De grootste vakbond FNV gaat volgend jaar in alle cao-onderhandelingen met werkgevers een historisch hoge loonsverhoging eisen van 5 procent. In sectoren waar hoge winsten worden gehaald, kan de looneis zelfs nog hoger uitvallen. Dat maakte de vakbond maandag bekend. De FNV vindt dat werkenden nog veel te weinig profiteren van de economische groei.
Dit jaar zette de FNV in op een looneis van 3,5 procent. In de praktijk waren er weinig werkgevers die daarmee akkoord gingen. De gemiddelde jaarlijkse loonstijging in cao’s die de FNV heeft afgesloten was zo’n 2,4 procent. Nog los van de cao’s waar de FNV niet aan mee deed omdat de bond de aangeboden arbeidsvoorwaarden te mager vond.
Grootste moeite
FNV-bestuurslid Zakaria Boufangacha, die de cao-onderhandelingen coördineert, zei in juni dat de vakbond de grootste moeite moet doen om stevige loonsverhogingen af te spreken. “Het is vechten tegen de bierkaai”, zei hij. Bedrijven wijzen er volgens hem vooral op dat ze hun kosten laag willen houden. Nu hoopt Boufangacha op een trendbreuk:
“De bedrijfswinsten zijn nog nooit zo hoog geweest. De lonen kunnen daarom niet achterblijven.

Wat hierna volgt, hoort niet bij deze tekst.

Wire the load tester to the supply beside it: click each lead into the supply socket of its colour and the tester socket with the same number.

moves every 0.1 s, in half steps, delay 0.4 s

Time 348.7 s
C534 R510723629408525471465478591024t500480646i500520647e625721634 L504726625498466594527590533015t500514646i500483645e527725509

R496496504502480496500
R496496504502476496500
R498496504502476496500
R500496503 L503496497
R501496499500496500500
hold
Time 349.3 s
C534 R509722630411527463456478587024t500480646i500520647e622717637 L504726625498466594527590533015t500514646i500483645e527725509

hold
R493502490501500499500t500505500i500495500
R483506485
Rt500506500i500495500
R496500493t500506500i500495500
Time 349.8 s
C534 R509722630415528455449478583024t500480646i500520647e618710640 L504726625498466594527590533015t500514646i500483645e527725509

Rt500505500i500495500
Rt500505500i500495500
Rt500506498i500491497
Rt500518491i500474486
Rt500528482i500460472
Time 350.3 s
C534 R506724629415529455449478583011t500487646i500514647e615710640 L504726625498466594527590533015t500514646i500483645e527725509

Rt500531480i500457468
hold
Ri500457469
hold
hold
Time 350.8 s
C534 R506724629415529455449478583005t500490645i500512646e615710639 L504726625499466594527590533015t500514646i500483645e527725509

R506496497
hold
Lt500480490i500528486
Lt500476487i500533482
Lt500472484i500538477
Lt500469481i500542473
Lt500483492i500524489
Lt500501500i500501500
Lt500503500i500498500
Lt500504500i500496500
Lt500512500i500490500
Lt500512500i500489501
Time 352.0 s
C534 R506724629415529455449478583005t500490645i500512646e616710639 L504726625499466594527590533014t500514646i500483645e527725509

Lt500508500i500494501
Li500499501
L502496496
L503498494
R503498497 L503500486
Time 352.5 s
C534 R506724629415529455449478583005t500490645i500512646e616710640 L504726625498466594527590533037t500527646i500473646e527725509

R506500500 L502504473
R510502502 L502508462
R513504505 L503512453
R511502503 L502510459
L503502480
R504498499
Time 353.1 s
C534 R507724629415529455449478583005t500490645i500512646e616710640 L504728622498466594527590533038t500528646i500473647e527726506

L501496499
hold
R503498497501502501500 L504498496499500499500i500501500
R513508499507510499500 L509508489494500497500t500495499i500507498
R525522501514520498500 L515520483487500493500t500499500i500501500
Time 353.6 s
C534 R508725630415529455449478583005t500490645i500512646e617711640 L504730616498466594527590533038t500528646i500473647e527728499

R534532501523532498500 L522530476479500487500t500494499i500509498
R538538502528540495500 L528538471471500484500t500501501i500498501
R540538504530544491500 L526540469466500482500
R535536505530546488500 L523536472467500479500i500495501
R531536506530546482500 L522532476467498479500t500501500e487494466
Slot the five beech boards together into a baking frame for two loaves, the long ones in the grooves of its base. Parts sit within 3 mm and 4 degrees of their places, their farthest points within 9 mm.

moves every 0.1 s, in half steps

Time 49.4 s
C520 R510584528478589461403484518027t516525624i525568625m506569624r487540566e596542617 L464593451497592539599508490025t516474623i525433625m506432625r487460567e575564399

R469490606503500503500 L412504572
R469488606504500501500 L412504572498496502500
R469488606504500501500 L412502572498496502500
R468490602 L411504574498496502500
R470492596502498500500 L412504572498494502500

Onze looneis van 5 procent is meer dan gerechtvaardigd.”
De FNV wil verder in cao-onderhandelingen met werkgevers afspreken dat er meer vaste banen komen en dat mensen met een flexibel contract (oproepkrachten, uitzendkrachten, payrollers) hetzelfde loon en dezelfde arbeidsvoorwaarden krijgen als hun collega’s met een vast contract.